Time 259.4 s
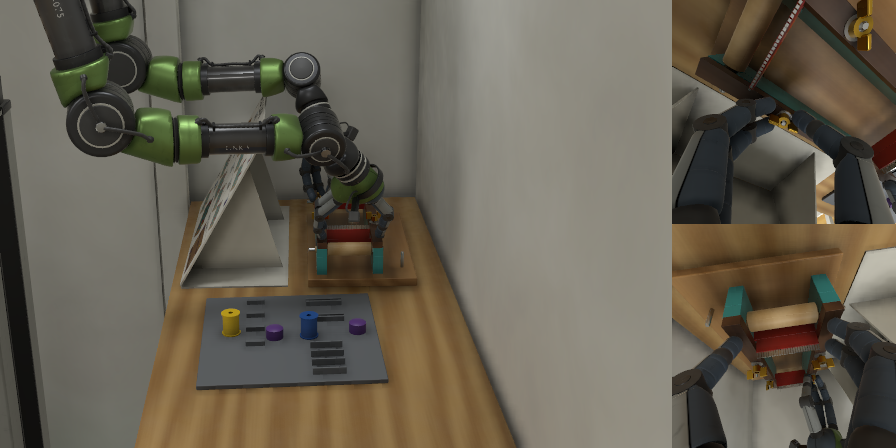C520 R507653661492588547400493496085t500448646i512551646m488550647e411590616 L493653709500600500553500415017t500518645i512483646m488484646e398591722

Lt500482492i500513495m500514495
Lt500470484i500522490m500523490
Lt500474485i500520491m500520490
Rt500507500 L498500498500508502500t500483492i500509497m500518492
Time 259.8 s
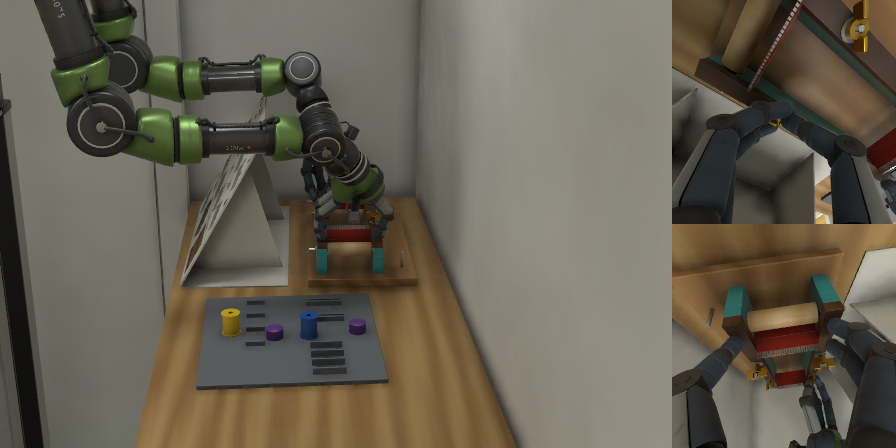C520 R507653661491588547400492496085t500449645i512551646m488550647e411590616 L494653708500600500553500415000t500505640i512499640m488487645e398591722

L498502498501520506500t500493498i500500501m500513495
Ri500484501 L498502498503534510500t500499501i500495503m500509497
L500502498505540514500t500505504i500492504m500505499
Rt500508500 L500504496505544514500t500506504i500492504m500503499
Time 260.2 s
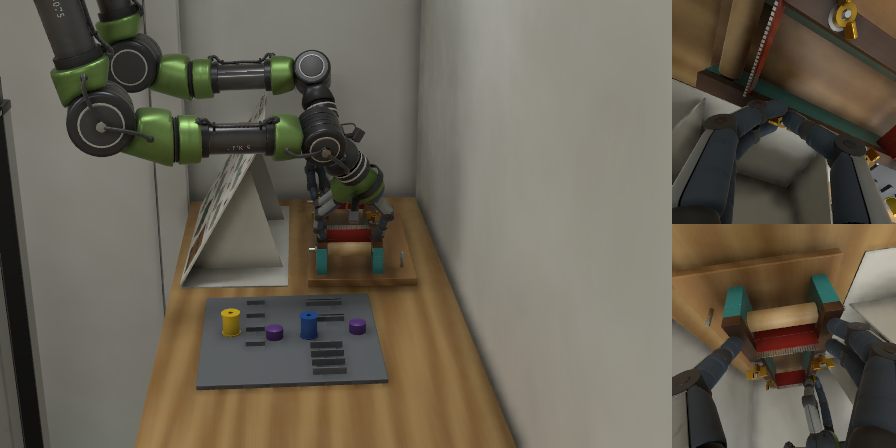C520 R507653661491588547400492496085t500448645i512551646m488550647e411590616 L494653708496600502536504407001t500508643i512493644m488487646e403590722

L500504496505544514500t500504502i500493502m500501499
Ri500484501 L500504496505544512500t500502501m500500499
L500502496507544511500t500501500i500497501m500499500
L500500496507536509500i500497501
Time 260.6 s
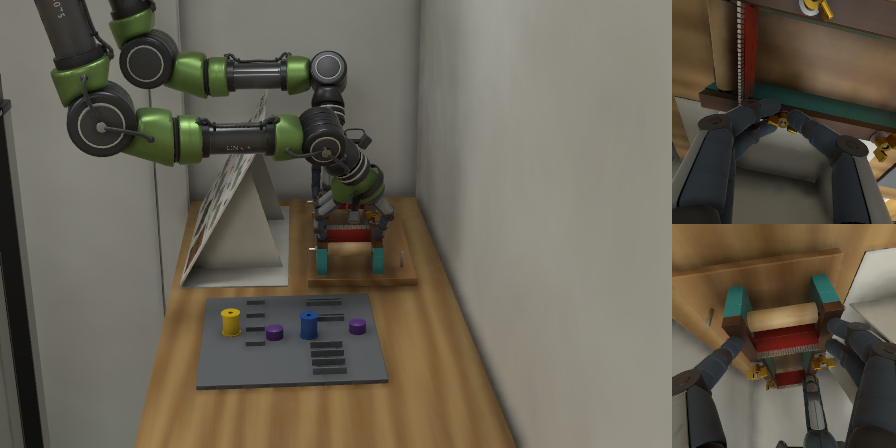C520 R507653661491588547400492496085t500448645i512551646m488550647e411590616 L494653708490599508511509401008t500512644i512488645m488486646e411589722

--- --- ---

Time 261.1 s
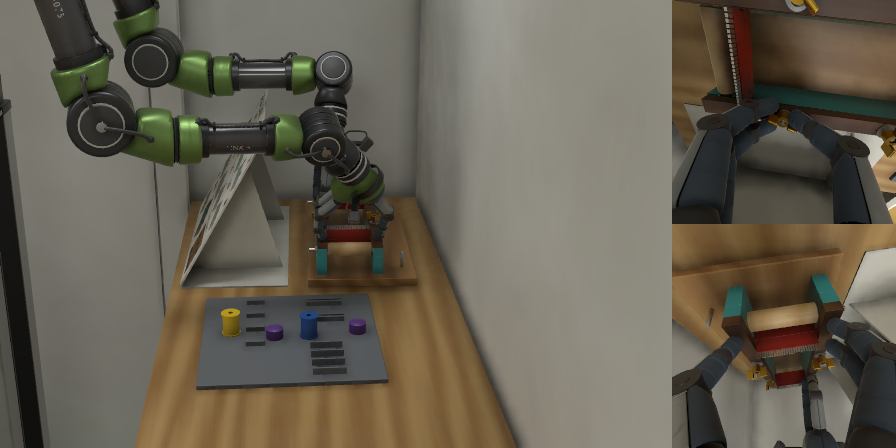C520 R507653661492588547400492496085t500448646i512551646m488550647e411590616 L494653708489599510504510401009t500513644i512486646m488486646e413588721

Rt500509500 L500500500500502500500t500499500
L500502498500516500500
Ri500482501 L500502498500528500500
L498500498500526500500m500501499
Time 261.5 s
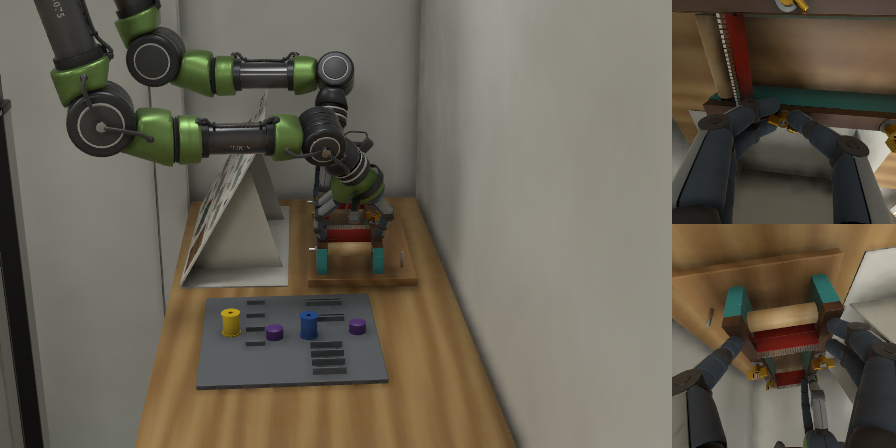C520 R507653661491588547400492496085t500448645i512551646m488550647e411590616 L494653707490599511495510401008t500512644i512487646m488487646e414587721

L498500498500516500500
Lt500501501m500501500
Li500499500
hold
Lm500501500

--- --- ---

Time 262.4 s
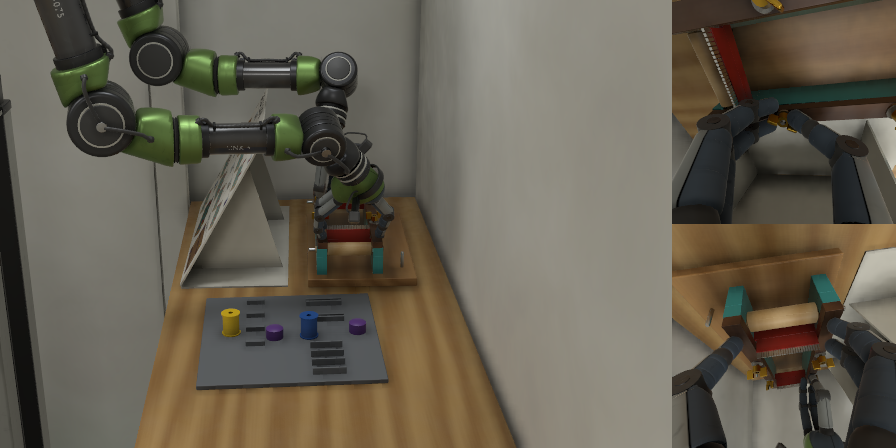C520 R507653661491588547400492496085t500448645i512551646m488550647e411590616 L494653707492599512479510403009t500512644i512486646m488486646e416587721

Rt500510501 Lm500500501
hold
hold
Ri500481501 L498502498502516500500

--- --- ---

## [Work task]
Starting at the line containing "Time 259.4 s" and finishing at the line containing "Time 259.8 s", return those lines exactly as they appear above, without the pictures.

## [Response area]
Time 259.4 s
C520 R507653661492588547400493496085t500448646i512551646m488550647e411590616 L493653709500600500553500415017t500518645i512483646m488484646e398591722

Lt500482492i500513495m500514495
Lt500470484i500522490m500523490
Lt500474485i500520491m500520490
Rt500507500 L498500498500508502500t500483492i500509497m500518492
Time 259.8 s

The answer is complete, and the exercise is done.